1

I have a data frame of 4352 observations and 21 columns. First column is a date vector and the other 20 columns are numeric vectors (representing stock prices). Since on some days (i.e. weekends and holidays) there are no trades, therefore some observations have NA's in columns 2:21.

The following code shows me logical data frame indicating of there is NA and test data frame has the same dimensions as the input table.

test <- is.na(prices[, 2:21]) %>% as.data.frame()

However when I do the following, the result is 48052 observations with additional rows names e.g. NA.40755 etc.

test <- prices[is.na(prices[, 2:21]) == 0, ]

But when I use comma instead of colon when slicing columns it seems that I have the desired output (i.e. 2970 observations):

test <- prices[is.na(prices[, 2, 21]) == 0, ]

Therefore my question is why I have to slice [, 2, 21] instead of [, 2:21] ?

SlavicDoomer
  • 181
  • 1
  • 5

2 Answers2

1

is.na(prices[, 2:21]) is a logical matrix with TRUE/FALSE values. I am not sure what you were trying to do when comparing it == 0 because that would return logical matrix of same dimension.

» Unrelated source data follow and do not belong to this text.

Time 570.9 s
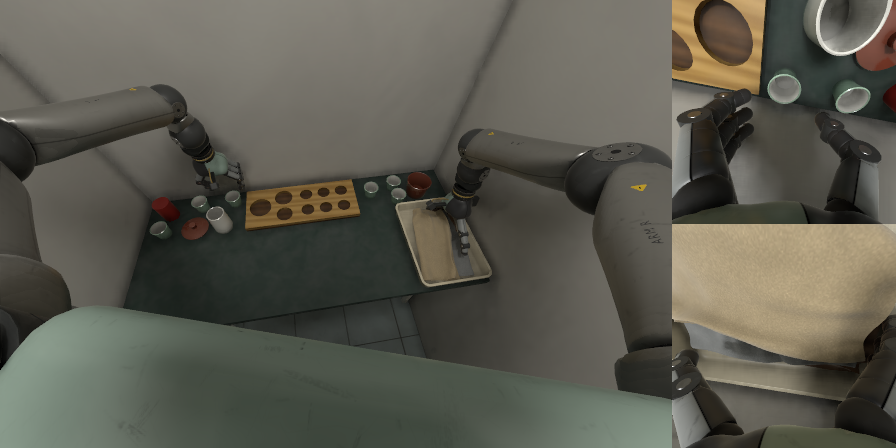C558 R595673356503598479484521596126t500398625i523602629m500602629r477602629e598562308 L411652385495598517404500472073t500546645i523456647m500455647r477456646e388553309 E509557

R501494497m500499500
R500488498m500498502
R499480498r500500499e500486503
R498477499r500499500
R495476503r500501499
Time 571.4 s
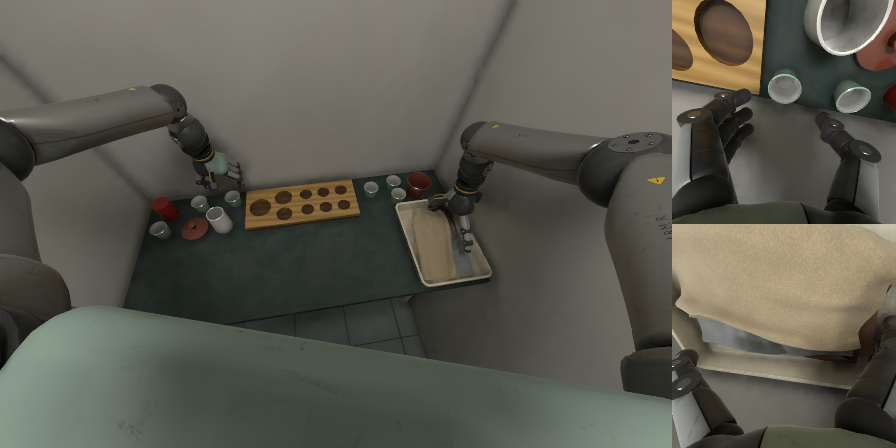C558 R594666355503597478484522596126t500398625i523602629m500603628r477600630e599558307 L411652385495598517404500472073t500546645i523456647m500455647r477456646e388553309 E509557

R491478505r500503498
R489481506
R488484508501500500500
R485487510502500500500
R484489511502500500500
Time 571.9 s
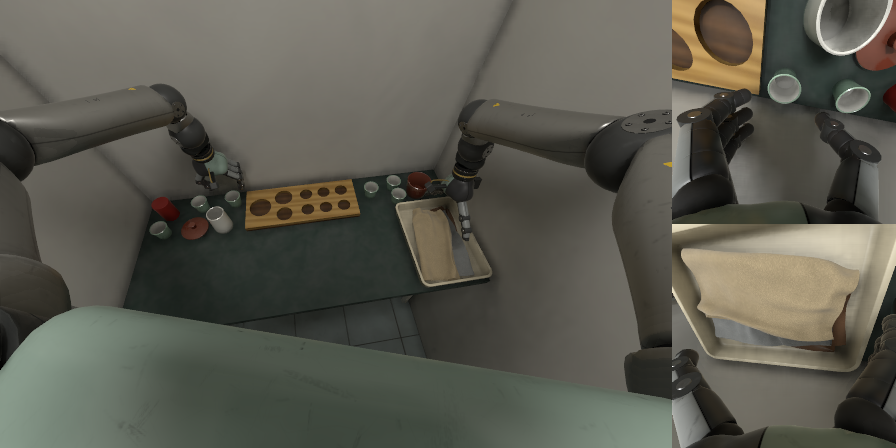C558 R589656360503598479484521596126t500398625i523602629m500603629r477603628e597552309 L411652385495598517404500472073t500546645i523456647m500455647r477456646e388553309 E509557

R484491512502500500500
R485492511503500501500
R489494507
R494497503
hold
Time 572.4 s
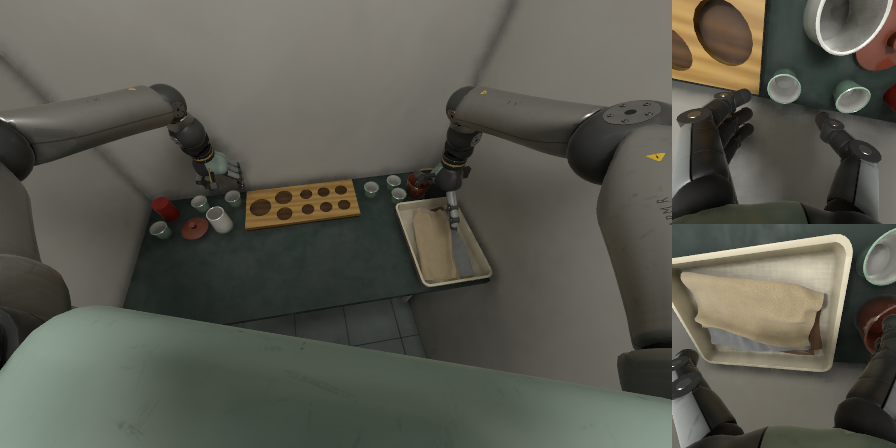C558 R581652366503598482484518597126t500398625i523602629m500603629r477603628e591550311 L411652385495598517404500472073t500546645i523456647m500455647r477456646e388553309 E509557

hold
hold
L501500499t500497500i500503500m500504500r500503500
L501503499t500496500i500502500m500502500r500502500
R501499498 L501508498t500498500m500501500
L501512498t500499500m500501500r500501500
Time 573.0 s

You need to consolidate all the row values together using rowSums so that you have only 1 value in each row.

If you want drop the rows with all NA values you can use :

prices <- prices[rowSums(!is.na(prices[, 2:21])) > 0, ]
Ronak Shah
  • 377,200
  • 20
  • 156
  • 213
0

We can use Reduce with lapply from base R

prices <- prices[!Reduce(`&`, lapply(prices[2:21], is.na)),]
akrun
  • 874,273
  • 37
  • 540
  • 662